The Circe of Massachusetts Avenue
In her many years in Washington, Alice Roosevelt Longworth saw and considered all. The biting wit she so happily shared (she had a pillow made that said,"If you have nothing nice to say, sit next to me)
with friends and, more pointedly, enemies is on view.
It was not a happy life, death seemed too often and too soon to be a companion. Starting with her own Mother at child birth and continuing to include her Father, husband and Daughter. Privately she grieved but publicly she knew she had a responsibility to keep fresh the memory of the deceased.
Never one to not do what wasn't acceptable, she cheerfully tells of being drunk in Japan, plotting to marry Nicholas Longworth, who would become Speaker of the House and writing a colume to rival her distant cousin, Eleanor Roosevelt. (Mrs. Longworth's was more amusing).
As hardcore biography this isn't a gem but as the view of a fascinating life it reveals what we need to know of a famous American. Certainly, her influence and power-which were real-did not extend beyond the beltway of Washington D.C. Too often viewed as a "society lady" by the country at large, (hence the title "Princess Alice")known outside Washington principally for a popular song, "Alice Blue Gown" she was the keeper of that now dead feature of that stimulating, intellectual life, the salon.
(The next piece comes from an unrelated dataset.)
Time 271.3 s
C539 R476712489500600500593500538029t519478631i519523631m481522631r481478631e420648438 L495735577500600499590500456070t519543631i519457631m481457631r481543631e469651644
What is noted is her great humanity that was never part of her public persona. Reaching out to a pre-married Eleanor (and subsequently being rebuffed and vilified by this same person) or allowing her home to be used as a hostel during a war, was all part of what was a very private person. She had discovered, and the reader can learn a lesson here, that to be very private, you need to be a bit public. Liked or Loathed, all of Washington came to her-if in some cases a bit reluctantly.
Only in one instance did her instincts for the country she truly loved let her down;her involvement, along with Charles Lindbergh, in the abortive movement, America First. It was an episode she regretted, but, as was typical of the Lady, never quite apologized for.
A subject such as Alice Roosevelt Longworth needs a book about them for posterity. She belongs to a group of people that while time will never entirely forget, the personality and importance of her and her times will be diminshed.
It's an easily read book, an enjoyable glance at a character, in a time when character meant something more than a strange person, who in subtle ways had a pleasantly nasty way of influencing people. Enjoy her that way and this book is a good place to make her acquaintance.